New Jersey Gov. Phil Murphy (D) on Thursday signed a new law aimed at addressing a persistent affordable housing crisis by reducing the time it takes to get permits for new units.
The law changes the state’s construction code to require general contractors to request an inspection in writing. The request must come at least 24 hours before the day and time sought by the contractor for the inspection. The inspection would be performed no later than three days after the request.
The municipality or local enforcing agency will establish a process to ensure inspections are performed within the three-business day timeframe. That includes the use of shared services agreements with neighboring local governments to contract with private onsite inspection agencies.
The state Department of Community Affairs will also have enhanced authority to hold local officials to the three-day deadline. And localities would retain the final approval of the inspection.
As states face serious housing shortages, the ability to speed up the construction process has become a focal point for legislators from coast to coast.
New Jersey Assemblyman Robert Karabinchak (D), who helped lead the effort to pass the measure, said he has spoken to officials in other states about his proposal, though he declined to say which states when asked.
Karabinchak said that the measure makes New Jersey more competitive with states that have a streamlined construction inspection process, including Illinois, Pennsylvania and Texas.
“We want to be able to bring businesses here,” Karabinchak said “In my opinion, we’re perfectly situated between Philadelphia and New York. It’s a great place to have a business.”
The law will help everyone from individual homeowners making additions to large real estate developers, Karabinchak said, adding that the measure was passed virtually unanimously by both chambers of the Democratic-led legislature.
Karabinchak also said he is exploring ways to expedite the review of plans in the upcoming legislative session. The plan review step, which ensures that they are compliant with building codes, is time-consuming and keeps inspectors from doing more construction inspections. The New Jersey lawmaker cited one possible solution from Texas, where architects are licensed to allow for self-certification.

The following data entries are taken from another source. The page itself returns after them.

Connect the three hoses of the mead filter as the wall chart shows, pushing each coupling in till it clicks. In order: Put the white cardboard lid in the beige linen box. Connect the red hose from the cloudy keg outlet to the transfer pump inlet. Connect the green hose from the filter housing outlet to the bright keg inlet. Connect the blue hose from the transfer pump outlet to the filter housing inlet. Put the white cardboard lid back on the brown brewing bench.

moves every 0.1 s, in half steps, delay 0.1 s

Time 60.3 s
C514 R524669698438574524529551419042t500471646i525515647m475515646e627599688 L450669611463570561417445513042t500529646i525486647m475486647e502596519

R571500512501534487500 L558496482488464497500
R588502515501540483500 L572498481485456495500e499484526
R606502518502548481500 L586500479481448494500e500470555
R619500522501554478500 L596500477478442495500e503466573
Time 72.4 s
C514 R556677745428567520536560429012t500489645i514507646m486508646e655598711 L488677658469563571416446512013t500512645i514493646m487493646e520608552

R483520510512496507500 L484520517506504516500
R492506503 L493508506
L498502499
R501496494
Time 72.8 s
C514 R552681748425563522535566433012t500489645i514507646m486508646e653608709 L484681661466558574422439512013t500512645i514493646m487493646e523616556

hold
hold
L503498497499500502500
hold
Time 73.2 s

That makes the plan review more cursory “not to the details of counting outlets and making sure this is there and that is there and so on,” Karabinchak said.
New Jersey, like other states around the nation, suffers from a lack of affordable housing.
“In New Jersey, we have an affordable home deficit of about 200,000 units,” said Matthew Hersh, director of policy and advocacy for the Housing and Community Development Network of New Jersey. “So we have a lot of work to do.”
Hersh and other affordable housing advocates praised the law, noting that the measure would help reduce project delays and keep construction costs down by breaking municipal inspection bottlenecks.
Hersh also lauded the governor’s announcement of more than $19 million in affordable housing funds.
“The administration has very effectively tied this [law] to an incentive for towns to move forward on developing affordable homes,” Hersh said in an interview.
“It’s not only just the funding, it’s all of the machinations that have presented obstacles to not only developing affordable housing but getting access into a home,” Hersh continued. “So this law and tying it to housing is really important.”
The $19 million comes after the state, in its fiscal year 2023 budget, dedicated $300 million of federal pandemic aid to building more than 3,000 new affordable homes across 43 developments statewide through the new Affordable Housing Production Fund.